Resent(i)ment Analysis (HackMIT 2017)
(Screenshot generated using mock data)
Virtually no one would disagree with the claim that our nation has become more ideologically divided in recent years, and the idea that this division has led to more inflammatory discourse on the internet is equally uncontroversial. What may be less apparent to many people is the way that public figures--journalists, politicians, celebrities--have become a target of increasingly rancorous speech, as well as the ways in which some demographics are more at risk of this kind of harassment than others.
With this project, we seek to make it trivially easy for an online activist to point out abusive behavior, especially when it manifests itself in a biased way. Using Baidu's Paddle deep learning framework, we trained a sentiment analyzer on public Wikipedia datasets on personal attacks and aggression in online dialogue. We then developed a webapp to allow users to infer the presence of strongly positive or negative language on the Facebook profiles of public figures.
The code for training our Paddle sentiment analysis model can be found in
server/train.ipynb. Much of the code is adapted from the open-source PaddlePaddle book, although we did significant work (with the support of Baidu engineers over Slack during HackMIT) to be able to train the model ourselves on the Wikipedia datasets as well as modify the neural network architecture to output a sentiment 'rating' rather than a binary classification.
After training the model on an AWS instance separate from our server setup, we copied over the topology and parameter files and set up an inference server that could be easily accessed by our web backend. Again, we consulted the PaddlePaddle book section on using pre-trained models.
We implemented an interactive data visualization webapp to explore the results of our sentiment analysis. The frontend was built using React using vanilla CSS and JS, with graphical visualizations implemented in D3. The interface contains two text boxes which can be used to search for two public figures to compare. After typing in a name, the webapp queries our server, which then searches Facebook for matching pages. The user can then select a result for analysis.

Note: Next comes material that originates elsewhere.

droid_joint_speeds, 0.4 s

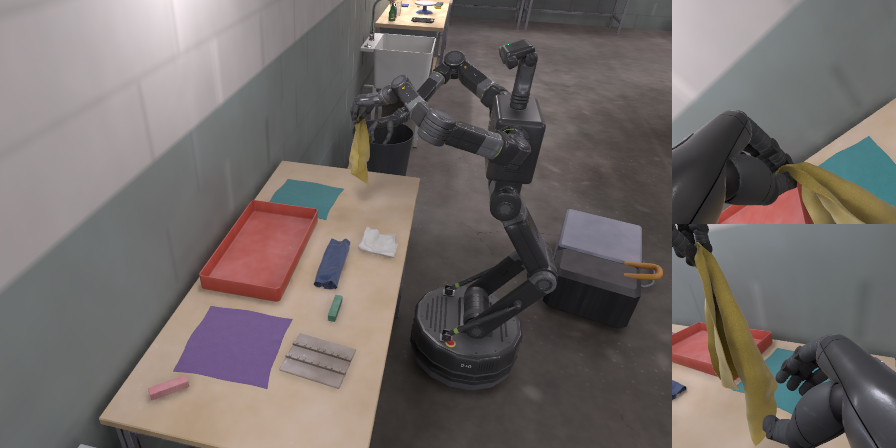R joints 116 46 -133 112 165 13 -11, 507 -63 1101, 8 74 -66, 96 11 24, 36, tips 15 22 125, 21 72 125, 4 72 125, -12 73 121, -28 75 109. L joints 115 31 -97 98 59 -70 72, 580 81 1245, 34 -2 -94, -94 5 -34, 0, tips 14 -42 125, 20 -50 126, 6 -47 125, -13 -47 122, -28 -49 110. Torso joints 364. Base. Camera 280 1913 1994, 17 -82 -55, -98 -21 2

Our server then loops through the most recent posts by the page, retrieving a large batch of top comments for each post, as sorted by Facebook's comment ranking algorithm. Each comment is fed through our sentiment analysis server over its HTTP endpoint and given a score. These individual scores, for all fetched comments on all fetched posts, are then returned back to the client.
On the frontend, we collect all comment scores for each given post and display them in a smoothed histogram. We use kernel density estimation to produce a smooth line representing the distribution of sentiment scores and render this using D3.
We found that the standard Facebook Graph API was too limited for the analysis we intended to do. It was unable to return posts and comments, even when public, from many prominent pages. To circumvent this issue, we implemented a scraper which instead retrieves the data page-by-page from the Facebook mobile website. While this method was able to successfully retrieve the data we needed, it remains inefficient and slow to run.